Conda-Store provides a way for end users to quickly create and modify environments while at the same time capturing those environments in a reproducible manner that can be shared within teams and managed by IT. We will walk through the architecture of Conda-Store and show how it balances the three corners of the IT / User / Reproducibility triangle. Conda-Store packages a given environment in many formats including filesystem, lockfiles, tarballs, and docker images. This would enable nodes within a compute cluster to download tarballs of the environment to avoid a common issue in HPC distributed file systems being overloaded by small file accesses. In the future there are plans for Conda-Store to additionally serve singularity containers of environments. We will also briefly demonstrate Conda-Store via QHub-HPC, a lightweight way to deploy a small slurm based HPC cluster in the cloud or on bare-metal with JupyterHub, Dask, Dashboard sharing, monitoring, flexible authentication, and many other features integrated. Related to QHub-HPC we would like to show how using jupyterhub and jupyterhub-ssh can remove the need for a user login node and ensure that all users are launched inside of dedicated Slurm allocations.
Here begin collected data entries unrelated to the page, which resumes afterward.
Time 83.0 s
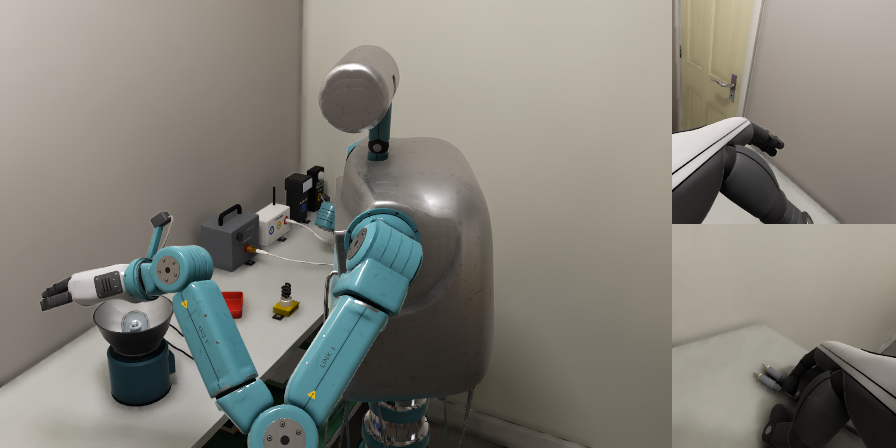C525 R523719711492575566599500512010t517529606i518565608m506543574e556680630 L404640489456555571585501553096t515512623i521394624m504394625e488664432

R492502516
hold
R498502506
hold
[1] https://conda-store.readthedocs.io/en/latest/
[2] https://github.com/Quansight/qhub-hpc
About the Speaker
Christopher Ostrouchov, Ph.D.
Senior Software Architect at Quansight
Chris is a scientific software architect at Quansight and the technical lead on QHub and Conda-Store. He is passionate about numerical computing, reproducibility, and making open source sustainable. He is a contributor to open source software in the pydata ecosystem mainly around JupyterHub, Dask, and NixOS.